Disebabkan TagMe aku dah melampau-lampau orang komen, aku pon jadik terdesak.hehe. Sebenarnya pada aku, aku menaip ni untuk menghilangkan rasa kebosanan dalam hidup aku.

And lately, aku dah ada hobi yang baru. Bermain PS2 dan juga bermanja-manja dengan anak kucing. Kadang-kadang tu, aku ada gak surfing internet tgk apa-apa yang patut.

Untuk Click, Amirahsyuhada, Fizz, Lego, e-chub, aku nak mintak maaf bebanyak sebab aku kurang update cerita-cerita aku. Tapi takper. After this, I'll try to create more stories for all of you to read.

Till then, bye.

Sunday, August 27, 2006

it was two days of two days ago.

well, actually nothing much happened two days ago. Stayed at home and doing nothing. Most of my holiday, I spent them at home. Well, if before I'm a traveler, but seems like i have to reduce that kind of programe. Well, I need to save my money for this incoming merdeka. I wanna go back to Pahang. Yeay!! Mummy, here I come.

occay, back to topic, the two days of twos day ago. I was thinking about updating my blog. but then something happened. the pc hanged. S**t man. well the topic for that day is about I'm staying at home and watching a movie titled The Godfather, and I want to write a preview about the movie. well seems like its not my day.haha.

Lately, I also did not enter my blogsite. So at the time i enter my blogsite, I found there were lots of messege left at my tagboard. arhg!!..Guys, I reply them if I feel like I want to.ahaha.

ok then...adios...

Tuesday, August 22, 2006

return

Assalamu'alaikum everybody.long time no see.
lately i had became a lazy grown up. Don't know why. Seems like i almost got everything I want from my childhood.

I also not going anywhere while this school holiday. just staying at home and watching movies bought from stores. even though it was very "unhappy" period, but i have to face it. Besides, I gain my weight too. Hope I do not get too chubby.haha.

Things went down all smooth. My brother's wedding ceremony is almost at the time but still I don't feel so eager to face it. Sam with this incoming indipendance day of our country. I don't feel any good about it.
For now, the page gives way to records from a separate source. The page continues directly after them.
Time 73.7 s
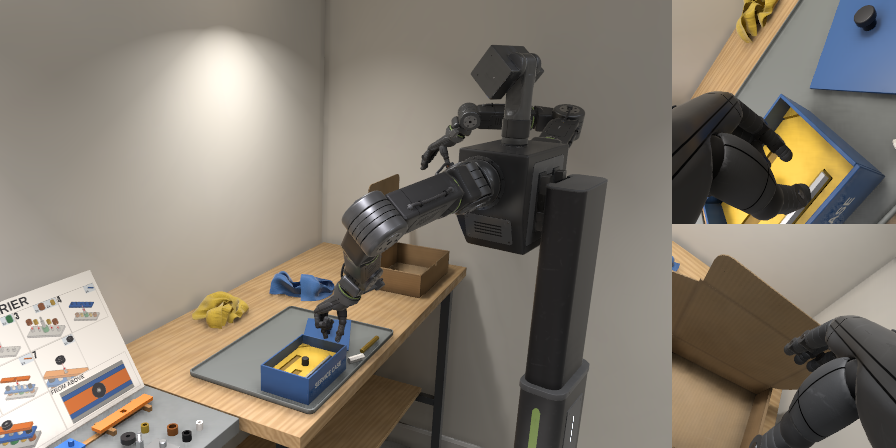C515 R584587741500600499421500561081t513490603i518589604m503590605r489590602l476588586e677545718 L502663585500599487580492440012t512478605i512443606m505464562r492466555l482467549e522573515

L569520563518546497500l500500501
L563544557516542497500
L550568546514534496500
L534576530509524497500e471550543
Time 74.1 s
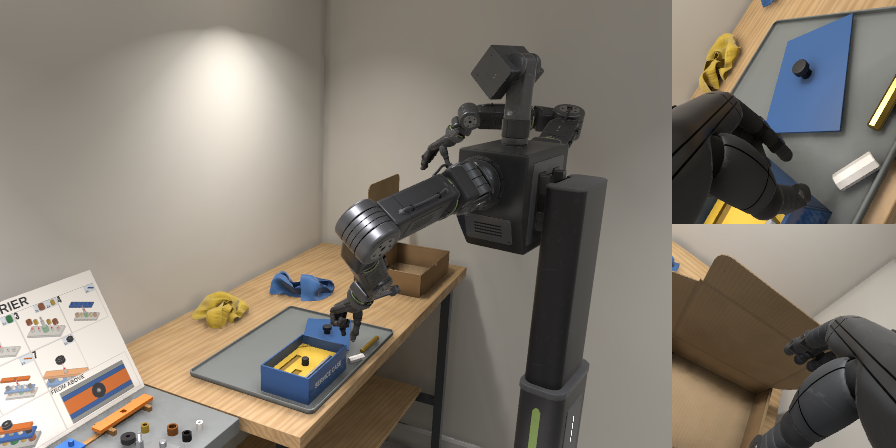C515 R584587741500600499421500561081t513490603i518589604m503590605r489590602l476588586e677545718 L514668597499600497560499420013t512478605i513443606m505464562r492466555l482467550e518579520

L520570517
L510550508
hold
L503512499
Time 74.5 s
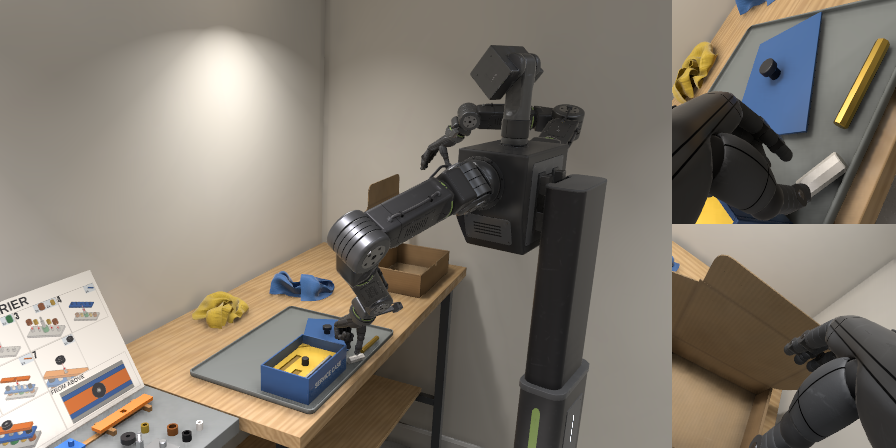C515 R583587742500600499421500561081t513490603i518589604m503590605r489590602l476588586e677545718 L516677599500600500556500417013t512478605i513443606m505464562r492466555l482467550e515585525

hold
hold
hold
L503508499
Seems like all of us are so happy celebrating it and just don't care about our past.hehe. still celebrating it using the 'west side' way.
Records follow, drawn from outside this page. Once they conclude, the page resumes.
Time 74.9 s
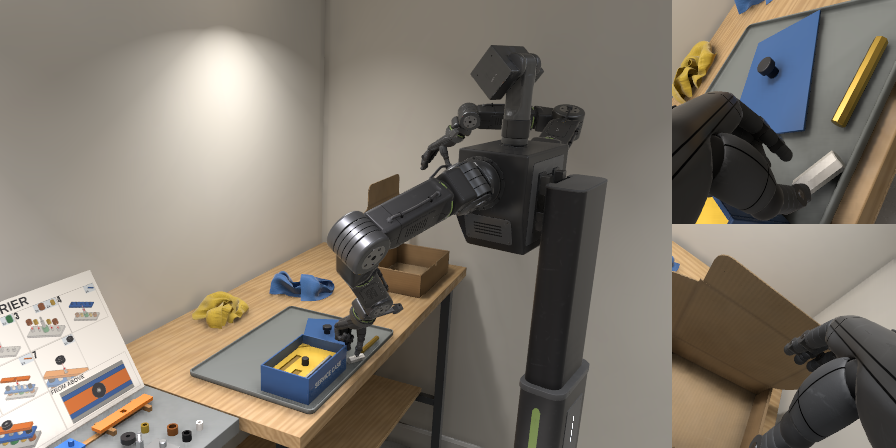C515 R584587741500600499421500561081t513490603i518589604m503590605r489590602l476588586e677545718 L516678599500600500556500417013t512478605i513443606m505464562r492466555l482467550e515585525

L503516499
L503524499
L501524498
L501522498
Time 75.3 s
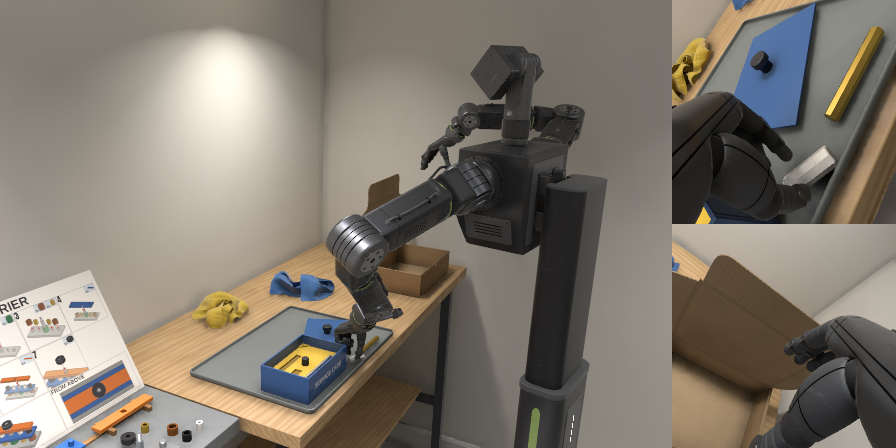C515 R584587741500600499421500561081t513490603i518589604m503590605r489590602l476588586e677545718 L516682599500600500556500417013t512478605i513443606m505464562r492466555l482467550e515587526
why don't they just group together at the mosque and do the 'doa selamat'?instead of enjoying it by dancing, singging all those melodies which totally out of rhythm. and all the youngsters having their couples and go anywhere they like. it indipendance what?huh.Dmn you!Cruse you!Huh..oh well. just leave them with their world. i'll just carry on what i suppose to do in my own life.